Calcium‐dependent DNA damage and adenosine 3′,5′‐cyclic monophosphate‐ independent glycogen phosphorylase activation in an in vitro model of acetaminophen‐induced liver injury

Abstract Acetaminophen (N‐acetyl‐p‐aminophenol [APAP]) hepatotoxicity is a process characterized by Ca 2+ deregulation. Cellular functions utilizing Ca 2+ as a second messenger molecule affect both cytosolic and nuclear signal transduction. Many studies have independently shown Ca 2+ ‐ related effects on target molecules in response to toxic doses of APAP; however, the primary Ca 2+ target resulting in liver necrosis has not been determined. We hypothesize that Ca 2+ ‐dependent DNA damage is a critical event in liver necrosis caused by alkylating hepatotoxins.

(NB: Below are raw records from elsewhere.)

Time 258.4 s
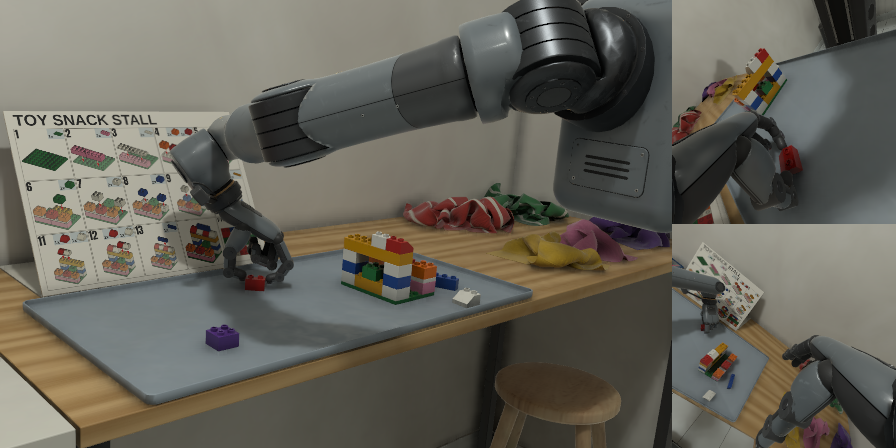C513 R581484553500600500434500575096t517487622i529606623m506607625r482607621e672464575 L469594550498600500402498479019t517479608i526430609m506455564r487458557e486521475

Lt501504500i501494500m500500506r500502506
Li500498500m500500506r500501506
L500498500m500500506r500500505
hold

In this study, Ca 2+ ‐dependent endonuclease activity was determined from DNA single‐strand lesions measured by fluorometric analysis of DNA unwinding. The status of cytosolic Ca 2+ was determined by measuring Ca 2+ ‐dependent activation of glycogen phosphorylase a. Primary cultures of mouse hepatocytes exposed to a toxic concentration of APAP showed twofold and greater increases in glycogen phosphorylase a stimulation at 6 hours, which was reversible with Ca 2+ ‐chelating agents. Cell death was preceded by a large decline in intact, double‐stranded DNA. Following toxic administration of APAP, the percentage of total double‐ stranded DNA was significantly reduced by 2 hours. At 6 and 24 hours, genomic integrity was compromised by 26% and 37%, respectively, compared with untreated controls. Hepatotoxic effects of APAP‐mediated Ca 2+ deregulation were confirmed in both primary mouse hepatocytes and the human hepatoblastoma HepG2 cell line by lactate dehydrogenase (LDH) release and tetrazolium reduction using the 3‐4,5‐dimethylthiazole‐2‐yl‐ 2,5‐diphenyltetrazolium bromide thiazol blue(MTT) assay. The Ca 2+ chelator, ethylene glycol‐bis (β‐aminoethyl ether) N ′, N ′, N ′, N ′‐ tetraacetic acid (EGTA), blocked APAP‐induced phosphorylase a activation and necrotic cell death, but failed to inhibit phosphorylase a activation by the adenosine 3′,5′‐cyclic monophosphate (cAMP) analogue, dibutyryl cAMP, indicating little or no contribution of the cAMP pathway to phosphorylase a stimulation during APAP‐induced necrotic death. Results with these in vitro models of liver injury are interpreted as supporting the hypothesis that increased Ca 2+ availability plays a major role in the progression of APAP‐dependent cellular necrosis, and that the nucleus is a critical target for APAP hepatotoxicity.